Doing Democracy Differently
Indigenous Rights and Representation in Canada and Latin America
A comparative study of innovative approaches to Indigenous self-government.
Across North and South America, Indigenous people play a dual political role, building self-governing structures in their own nations and participating in the elections of settler states. Doing Democracy Differently asks how states are responding to demands for Indigenous representation and autonomy and in what ways the ongoing project of decolonization may unsettle the practice of democracy.
Based on the structured, focused comparison of four success stories across Northern Canada, Bolivia, and Ecuador, this book provides real-world examples of how Indigenous autonomy and self-determination may be successfully advanced using existing democratic mechanisms.
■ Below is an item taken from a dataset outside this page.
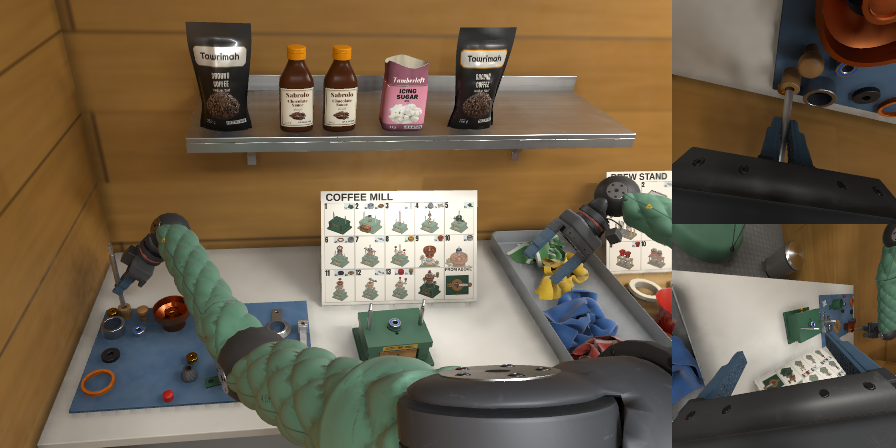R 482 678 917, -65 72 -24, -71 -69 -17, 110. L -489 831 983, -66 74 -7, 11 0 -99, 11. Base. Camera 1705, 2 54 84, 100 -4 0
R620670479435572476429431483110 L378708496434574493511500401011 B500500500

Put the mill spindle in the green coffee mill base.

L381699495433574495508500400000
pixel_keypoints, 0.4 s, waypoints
Drawing on thorough original research to identify factors that create distinctive patterns within Indigenous-state relations, it argues that the capacity for democratic innovation lies within the realm of civil society while the possibility for uptake of such innovation is found within the state and its willingness to work with Indigenous and popular actors.
Operating at the intersection of Indigenous and Comparative Politics, Doing Democracy Differently takes seriously the role of institutions and the land on which they are built in the creation of democratic transformations in the Americas. This book advances Indigenous rights to autonomy and self-government and speaks to some of the thorniest issues in democratic governance.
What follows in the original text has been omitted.